Den hatten sie allerdings, und Veronica aß mit ihnen um die Wette. Sie hatte Appetit wie schon lange nicht mehr, und als Paul die kleine Jill wieder hereinbrachte, weil sie Sehnsucht nach Veronica hatte, aß sie auch noch ein zweites Hörnchen.
Veronica fand es himmlisch. Ihr Leben hatte wieder einen Inhalt bekommen. Sie brauchte nicht mehr zu grübeln und auch nicht zu rechnen. Sie brauchte nicht mehr darüber nachzudenken, wie sie das Haus halten könnten und was aus Paul und Otti werden würde.
Sie hatte nur den einen Wunsch, dass es auch so bleiben würde, wenn Arndt in dieses Haus einzog.
*
Das geschah bereits am Sonntag. Er kam sogar schon am frühen Vormittag.
Veronica spielte mit den Kindern Ball auf der Wiese unten am See, als er plötzlich dastand. Sie wusste nicht, wie lange er ihnen zugeschaut hatte.
»Papi da!«, jauchzte Jill, und dann sprangen ihm alle drei entgegen.
Er wurde umarmt und abgeküsst, aber Martina lief gleich zu Veronica und zog sie mit sich zu ihm hin.
»Roni ist mächtig lieb«, bemerkte sie.
»Und schimpft nicht«, fügte Steffi hinzu.
»Bin ihr Satzilein auch«, rief Jill und streckte die Ärmchen nach ihr aus.
Arndts Augen ruhten mit einem forschenden Ausdruck auf Veronicas frischem Gesicht, so als wolle er ihr bis ins Innerste schauen.
»Ich muss mich bei Ihnen bedanken, Fräulein Veronica«, erklärte er höflich.
»Sag doch nicht Fräulein«, meinte Steffi.
»Sag auch Roni, ist doch besser«, behauptete Martina.
»Nun mal langsam, ihr Rangen«, entgegnete Arndt leicht verlegen.
»Sind aber keine Rangen!«, protestierte Martina.
»Frag Roni«, verlangte Steffi. »Wir haben sie nicht geärgert.«
»Nein, sie machen uns viel Freude«, versicherte Veronica voller Wärme. »Herzlich willkommen, Herr Doktor.«
»Herr Doktor sagt sie«, äußerte Steffi kopfschüttelnd. »Das mag Papi gar nicht.«
Darauf erklärte Arndt, dass es ihm lieber wäre, mit seinem Namen angesprochen zu werden.
*
Arndt hatte seinen Wagen und den Kofferraum vollgeladen. Außer dem Spielzeug der Kinder hatte er ein flaches, in eine Wolldecke gehülltes Paket mitgebracht. Er trug es selbst ins Haus, während Paul und die Kinder ihm halfen, die übrigen Sachen hineinzutragen.
»Morgen kommt noch ein Lieferwagen«, sagte er erklärend. »Nur ganz persönliche Dinge. Mein Haus habe ich vorerst einem Kollegen überlassen.
Früher hätte Veronica sich nie vorstellen können, dass einmal ein anderer Mann von dem Arbeitszimmer ihres Vaters Besitz ergreifen könne.

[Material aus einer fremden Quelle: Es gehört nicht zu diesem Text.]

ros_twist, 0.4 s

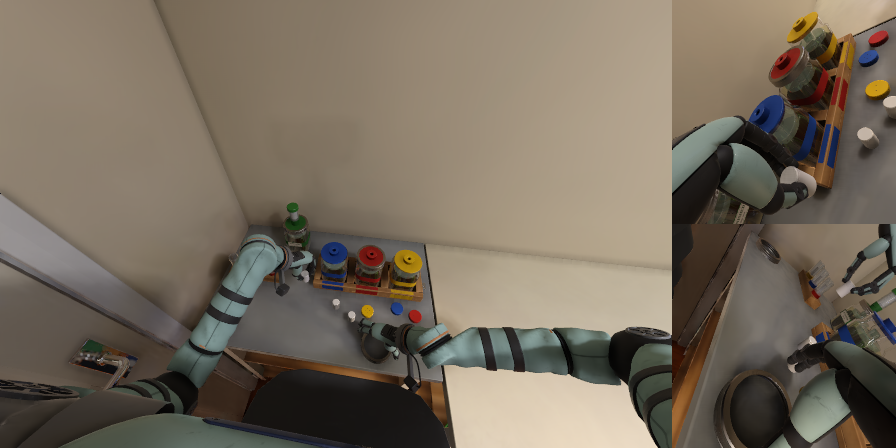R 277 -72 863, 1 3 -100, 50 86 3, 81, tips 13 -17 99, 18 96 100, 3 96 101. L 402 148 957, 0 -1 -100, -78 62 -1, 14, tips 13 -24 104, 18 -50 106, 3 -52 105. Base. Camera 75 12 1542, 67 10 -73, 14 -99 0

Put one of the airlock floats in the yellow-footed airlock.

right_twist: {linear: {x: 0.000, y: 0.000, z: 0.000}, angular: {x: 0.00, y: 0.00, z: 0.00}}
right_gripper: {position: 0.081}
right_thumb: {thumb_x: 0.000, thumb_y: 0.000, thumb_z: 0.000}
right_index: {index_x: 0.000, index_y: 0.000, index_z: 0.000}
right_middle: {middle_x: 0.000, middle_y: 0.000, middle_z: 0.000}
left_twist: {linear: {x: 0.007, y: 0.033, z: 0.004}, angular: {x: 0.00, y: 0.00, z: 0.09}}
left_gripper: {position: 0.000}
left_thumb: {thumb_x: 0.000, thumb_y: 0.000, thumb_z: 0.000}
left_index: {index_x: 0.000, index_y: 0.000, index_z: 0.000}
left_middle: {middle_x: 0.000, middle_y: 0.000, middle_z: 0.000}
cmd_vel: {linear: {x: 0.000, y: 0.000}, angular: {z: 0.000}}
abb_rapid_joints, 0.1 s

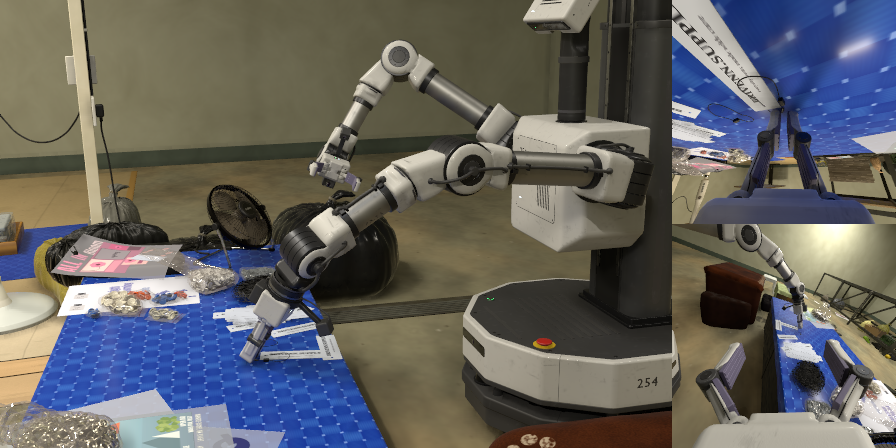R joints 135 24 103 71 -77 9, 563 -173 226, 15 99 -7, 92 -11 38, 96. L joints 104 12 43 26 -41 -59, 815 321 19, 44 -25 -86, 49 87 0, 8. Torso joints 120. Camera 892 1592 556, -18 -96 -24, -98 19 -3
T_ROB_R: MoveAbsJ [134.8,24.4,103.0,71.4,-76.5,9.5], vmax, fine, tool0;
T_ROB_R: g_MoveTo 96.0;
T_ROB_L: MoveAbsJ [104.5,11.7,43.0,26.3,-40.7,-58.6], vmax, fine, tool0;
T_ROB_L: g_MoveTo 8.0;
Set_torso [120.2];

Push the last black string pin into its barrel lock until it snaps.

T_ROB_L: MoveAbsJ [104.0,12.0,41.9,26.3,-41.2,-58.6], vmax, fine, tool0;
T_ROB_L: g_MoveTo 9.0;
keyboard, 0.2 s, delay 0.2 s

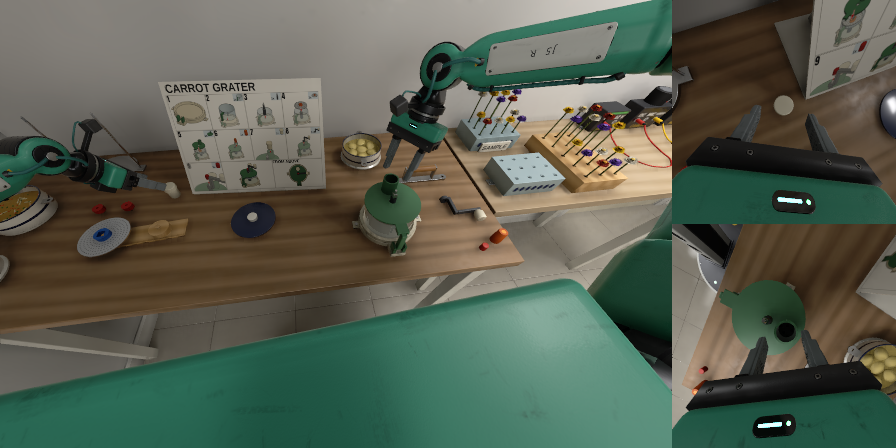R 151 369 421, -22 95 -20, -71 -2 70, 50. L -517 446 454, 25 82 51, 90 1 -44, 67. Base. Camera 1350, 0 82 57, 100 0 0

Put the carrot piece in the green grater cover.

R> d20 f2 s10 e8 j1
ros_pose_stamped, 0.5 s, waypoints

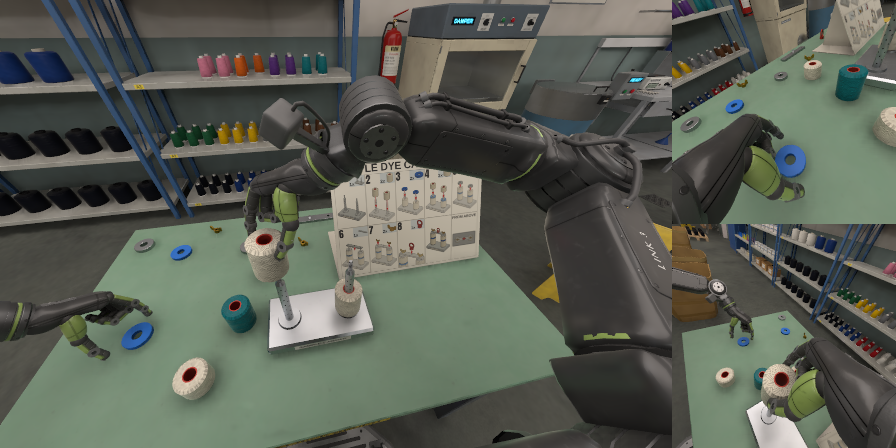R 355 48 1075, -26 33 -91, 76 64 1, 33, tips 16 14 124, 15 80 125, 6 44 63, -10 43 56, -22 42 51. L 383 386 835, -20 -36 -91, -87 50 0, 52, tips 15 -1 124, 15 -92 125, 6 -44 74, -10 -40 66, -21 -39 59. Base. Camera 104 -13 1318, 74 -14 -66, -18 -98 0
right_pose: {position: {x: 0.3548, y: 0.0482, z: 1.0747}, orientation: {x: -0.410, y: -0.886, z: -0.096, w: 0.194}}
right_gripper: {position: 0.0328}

Aber Arndt schien dort hineinzupassen, in diese schweren Renaissancemöbel, die so kostbar waren, vor dem großen Schreibtisch, der vor dem breiten Fenster stand, das den Blick auf den Park und den See freigab.
Es war der Lieblingsplatz ihres Vaters gewesen.
Ein seltsames Gefühl bewegte Veronica, als sie Arndt durch die offenstehende Tür betrachtete. Nun drehte er sich um, und sie fühlte sich ertappt.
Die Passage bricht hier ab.